Witt has also reached out to other schools where Hughes spoke in recent years, including Elk Grove and Conant high schools.

Greg Padovani, chairman of the Veterans Memorial Committee of Arlington Heights, is organizing a tribute in the town where Hughes had become a regular presence at Memorial Day and other veterans events. Hughes was regarded as one of the most highly visible and respected members of the Northwest Suburban Detachment of the Marine Corps League, which is based in Arlington Heights.

They and other veterans groups will conduct a flag ceremony at 10 a.m. Tuesday outside American Legion Post 208. Padovani said it's one of about 100 confirmed locations where flags will be raised in tribute to Hughes and other Iwo Jima veterans.

They're sure to share a few "Woody stories" on Tuesday, like his visit to the U.S. Marine Corps War Memorial -- a depiction of the Iwo Jima flag-raising -- just outside Washington. Padovani accompanied Hughes on his visit to the memorial during an Honor Flight trip.

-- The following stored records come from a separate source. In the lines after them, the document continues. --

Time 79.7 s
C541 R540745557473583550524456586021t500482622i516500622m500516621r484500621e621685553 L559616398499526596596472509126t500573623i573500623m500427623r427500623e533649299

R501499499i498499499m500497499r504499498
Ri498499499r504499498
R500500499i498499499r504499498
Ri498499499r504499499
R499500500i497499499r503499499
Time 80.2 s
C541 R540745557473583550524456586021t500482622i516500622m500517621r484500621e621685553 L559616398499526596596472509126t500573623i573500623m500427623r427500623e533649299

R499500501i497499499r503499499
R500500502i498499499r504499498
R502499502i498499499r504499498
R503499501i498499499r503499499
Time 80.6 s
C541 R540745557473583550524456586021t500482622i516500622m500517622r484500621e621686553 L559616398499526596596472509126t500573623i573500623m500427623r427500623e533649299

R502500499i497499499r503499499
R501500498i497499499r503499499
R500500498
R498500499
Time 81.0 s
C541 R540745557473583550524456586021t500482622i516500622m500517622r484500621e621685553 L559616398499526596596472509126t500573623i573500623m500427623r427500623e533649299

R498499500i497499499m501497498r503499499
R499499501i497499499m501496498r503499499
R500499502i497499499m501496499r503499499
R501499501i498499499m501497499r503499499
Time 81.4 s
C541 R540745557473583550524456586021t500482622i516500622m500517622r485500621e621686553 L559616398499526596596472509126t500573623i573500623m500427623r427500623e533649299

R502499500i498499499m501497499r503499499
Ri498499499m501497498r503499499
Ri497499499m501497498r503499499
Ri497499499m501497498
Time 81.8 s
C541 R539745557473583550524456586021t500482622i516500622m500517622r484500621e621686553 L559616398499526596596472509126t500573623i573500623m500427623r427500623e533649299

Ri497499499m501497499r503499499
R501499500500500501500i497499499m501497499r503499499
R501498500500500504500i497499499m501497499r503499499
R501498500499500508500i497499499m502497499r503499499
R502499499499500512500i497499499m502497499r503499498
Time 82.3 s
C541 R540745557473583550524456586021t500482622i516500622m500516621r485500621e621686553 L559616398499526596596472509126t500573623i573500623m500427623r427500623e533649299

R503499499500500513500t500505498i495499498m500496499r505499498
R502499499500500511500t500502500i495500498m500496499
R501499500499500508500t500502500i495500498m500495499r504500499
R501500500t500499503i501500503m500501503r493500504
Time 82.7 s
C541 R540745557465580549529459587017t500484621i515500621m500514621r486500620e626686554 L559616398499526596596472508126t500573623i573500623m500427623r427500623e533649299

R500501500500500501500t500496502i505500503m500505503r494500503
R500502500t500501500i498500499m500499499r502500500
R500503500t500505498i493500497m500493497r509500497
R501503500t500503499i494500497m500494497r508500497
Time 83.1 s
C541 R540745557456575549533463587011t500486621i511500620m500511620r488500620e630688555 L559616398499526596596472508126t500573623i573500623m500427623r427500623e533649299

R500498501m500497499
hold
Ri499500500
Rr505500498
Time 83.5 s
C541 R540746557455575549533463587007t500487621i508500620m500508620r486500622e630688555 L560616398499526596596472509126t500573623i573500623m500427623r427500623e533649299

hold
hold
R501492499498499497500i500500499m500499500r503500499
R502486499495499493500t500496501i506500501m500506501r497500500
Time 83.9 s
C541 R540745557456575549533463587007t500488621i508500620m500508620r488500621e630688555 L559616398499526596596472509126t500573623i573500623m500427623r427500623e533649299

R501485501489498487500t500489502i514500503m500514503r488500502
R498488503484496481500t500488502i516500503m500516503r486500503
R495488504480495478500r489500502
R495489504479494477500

                                                                                                                                                                                                                       
 

"Woody was off the bus in a flash," Padovani recalls. "On one side of the memorial is the Marine Corps emblem. Woody runs over there. He's 89. He's running over there. He stops, comes to attention and starts singing the Marine Corps hymn at the top of his voice. Within a minute, every Marine had gathered around that memorial and were all singing that Marine Corps hymn.

"When they finished, they were all friends. They were all comrades. And Woody was dead center in the middle of that."

When Padovani got the word out about Hughes' last request on his massive email distribution list of veterans and other supporters, he said he got enthusiastic responses from groups as far away as Florida, California and even Germany.

While Hughes especially wanted schools to participate in the flag-raising next week, his request went out to everyone -- businesses, governmental and civic organizations, churches, and individual citizens, Padovani said.

"It's a pretty powerful request, and it's touched the patriotic heartstrings of people all over the world," he said.